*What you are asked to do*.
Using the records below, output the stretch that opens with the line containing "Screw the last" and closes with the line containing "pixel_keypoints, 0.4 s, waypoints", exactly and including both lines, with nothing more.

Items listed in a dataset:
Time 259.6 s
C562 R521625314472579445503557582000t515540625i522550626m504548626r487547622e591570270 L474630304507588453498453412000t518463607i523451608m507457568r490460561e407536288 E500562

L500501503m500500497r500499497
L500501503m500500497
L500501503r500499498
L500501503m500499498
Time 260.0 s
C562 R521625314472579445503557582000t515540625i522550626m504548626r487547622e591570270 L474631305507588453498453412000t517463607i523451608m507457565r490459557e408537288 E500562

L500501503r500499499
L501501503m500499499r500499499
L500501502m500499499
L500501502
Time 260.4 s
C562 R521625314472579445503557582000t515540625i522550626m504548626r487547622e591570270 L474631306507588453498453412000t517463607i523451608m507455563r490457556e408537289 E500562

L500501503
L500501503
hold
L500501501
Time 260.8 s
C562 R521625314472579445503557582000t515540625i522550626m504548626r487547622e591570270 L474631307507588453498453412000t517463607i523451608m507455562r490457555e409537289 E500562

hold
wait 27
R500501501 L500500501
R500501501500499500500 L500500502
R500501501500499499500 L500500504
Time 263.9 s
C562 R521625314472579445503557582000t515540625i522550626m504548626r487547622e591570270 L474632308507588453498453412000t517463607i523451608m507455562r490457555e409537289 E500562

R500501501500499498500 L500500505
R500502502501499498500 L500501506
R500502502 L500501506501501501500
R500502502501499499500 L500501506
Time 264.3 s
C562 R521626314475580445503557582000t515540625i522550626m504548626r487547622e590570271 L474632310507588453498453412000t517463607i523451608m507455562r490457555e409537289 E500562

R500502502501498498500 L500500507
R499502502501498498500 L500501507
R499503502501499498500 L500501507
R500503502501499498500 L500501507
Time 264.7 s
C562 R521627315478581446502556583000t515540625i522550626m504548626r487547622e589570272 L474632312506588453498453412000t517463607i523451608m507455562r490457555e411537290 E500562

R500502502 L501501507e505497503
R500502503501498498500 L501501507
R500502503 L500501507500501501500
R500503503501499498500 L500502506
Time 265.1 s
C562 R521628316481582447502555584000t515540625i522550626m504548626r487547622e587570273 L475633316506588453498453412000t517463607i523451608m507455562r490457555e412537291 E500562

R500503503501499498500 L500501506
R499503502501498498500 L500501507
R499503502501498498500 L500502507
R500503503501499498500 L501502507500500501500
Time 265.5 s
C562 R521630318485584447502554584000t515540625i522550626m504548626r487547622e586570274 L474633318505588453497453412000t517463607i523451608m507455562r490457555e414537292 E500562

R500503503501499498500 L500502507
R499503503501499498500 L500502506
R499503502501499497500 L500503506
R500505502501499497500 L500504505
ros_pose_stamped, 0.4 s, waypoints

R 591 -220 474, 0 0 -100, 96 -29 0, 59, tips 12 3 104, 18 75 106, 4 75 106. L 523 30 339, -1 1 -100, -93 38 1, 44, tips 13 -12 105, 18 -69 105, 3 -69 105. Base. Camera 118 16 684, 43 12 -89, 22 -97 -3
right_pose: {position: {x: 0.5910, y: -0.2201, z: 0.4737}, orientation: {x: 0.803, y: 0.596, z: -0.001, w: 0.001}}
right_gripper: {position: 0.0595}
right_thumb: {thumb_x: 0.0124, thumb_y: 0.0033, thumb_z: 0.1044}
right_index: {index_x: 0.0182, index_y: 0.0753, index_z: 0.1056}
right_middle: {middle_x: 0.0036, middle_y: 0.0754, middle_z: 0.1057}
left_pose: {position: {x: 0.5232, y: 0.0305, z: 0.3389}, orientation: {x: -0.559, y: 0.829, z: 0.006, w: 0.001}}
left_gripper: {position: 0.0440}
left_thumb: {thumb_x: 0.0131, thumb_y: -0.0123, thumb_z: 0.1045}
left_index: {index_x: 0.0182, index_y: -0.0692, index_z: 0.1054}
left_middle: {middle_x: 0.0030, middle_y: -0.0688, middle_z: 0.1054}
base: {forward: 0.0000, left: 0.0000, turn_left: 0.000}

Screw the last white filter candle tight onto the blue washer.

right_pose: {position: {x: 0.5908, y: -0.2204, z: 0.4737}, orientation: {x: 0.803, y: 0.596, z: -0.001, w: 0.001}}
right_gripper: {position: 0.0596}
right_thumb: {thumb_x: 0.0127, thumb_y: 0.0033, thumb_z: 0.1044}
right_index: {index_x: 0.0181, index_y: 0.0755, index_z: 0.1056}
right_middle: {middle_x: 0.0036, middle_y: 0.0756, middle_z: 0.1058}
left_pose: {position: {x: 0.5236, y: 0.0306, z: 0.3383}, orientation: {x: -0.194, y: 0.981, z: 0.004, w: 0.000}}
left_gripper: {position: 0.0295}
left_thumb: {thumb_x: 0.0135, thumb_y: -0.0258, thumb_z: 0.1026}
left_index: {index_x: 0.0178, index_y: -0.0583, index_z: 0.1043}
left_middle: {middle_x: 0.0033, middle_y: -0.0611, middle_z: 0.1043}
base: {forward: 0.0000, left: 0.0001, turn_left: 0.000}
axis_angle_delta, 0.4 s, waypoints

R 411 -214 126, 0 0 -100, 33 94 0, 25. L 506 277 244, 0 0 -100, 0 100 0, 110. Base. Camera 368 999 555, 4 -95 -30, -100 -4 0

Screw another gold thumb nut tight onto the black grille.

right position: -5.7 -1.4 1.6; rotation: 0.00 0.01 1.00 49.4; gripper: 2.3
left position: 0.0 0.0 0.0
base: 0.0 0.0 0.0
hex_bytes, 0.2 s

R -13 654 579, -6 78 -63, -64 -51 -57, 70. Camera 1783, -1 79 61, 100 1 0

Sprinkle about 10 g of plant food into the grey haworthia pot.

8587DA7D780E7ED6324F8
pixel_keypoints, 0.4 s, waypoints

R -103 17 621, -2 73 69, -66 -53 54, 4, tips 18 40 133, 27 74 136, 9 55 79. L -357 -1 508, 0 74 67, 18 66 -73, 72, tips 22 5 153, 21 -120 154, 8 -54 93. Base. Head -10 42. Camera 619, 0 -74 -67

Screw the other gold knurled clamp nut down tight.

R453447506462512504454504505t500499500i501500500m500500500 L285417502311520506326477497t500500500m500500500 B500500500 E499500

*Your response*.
Screw the last white filter candle tight onto the blue washer.

right_pose: {position: {x: 0.5908, y: -0.2204, z: 0.4737}, orientation: {x: 0.803, y: 0.596, z: -0.001, w: 0.001}}
right_gripper: {position: 0.0596}
right_thumb: {thumb_x: 0.0127, thumb_y: 0.0033, thumb_z: 0.1044}
right_index: {index_x: 0.0181, index_y: 0.0755, index_z: 0.1056}
right_middle: {middle_x: 0.0036, middle_y: 0.0756, middle_z: 0.1058}
left_pose: {position: {x: 0.5236, y: 0.0306, z: 0.3383}, orientation: {x: -0.194, y: 0.981, z: 0.004, w: 0.000}}
left_gripper: {position: 0.0295}
left_thumb: {thumb_x: 0.0135, thumb_y: -0.0258, thumb_z: 0.1026}
left_index: {index_x: 0.0178, index_y: -0.0583, index_z: 0.1043}
left_middle: {middle_x: 0.0033, middle_y: -0.0611, middle_z: 0.1043}
base: {forward: 0.0000, left: 0.0001, turn_left: 0.000}
axis_angle_delta, 0.4 s, waypoints

R 411 -214 126, 0 0 -100, 33 94 0, 25. L 506 277 244, 0 0 -100, 0 100 0, 110. Base. Camera 368 999 555, 4 -95 -30, -100 -4 0

Screw another gold thumb nut tight onto the black grille.

right position: -5.7 -1.4 1.6; rotation: 0.00 0.01 1.00 49.4; gripper: 2.3
left position: 0.0 0.0 0.0
base: 0.0 0.0 0.0
hex_bytes, 0.2 s

R -13 654 579, -6 78 -63, -64 -51 -57, 70. Camera 1783, -1 79 61, 100 1 0

Sprinkle about 10 g of plant food into the grey haworthia pot.

8587DA7D780E7ED6324F8
pixel_keypoints, 0.4 s, waypoints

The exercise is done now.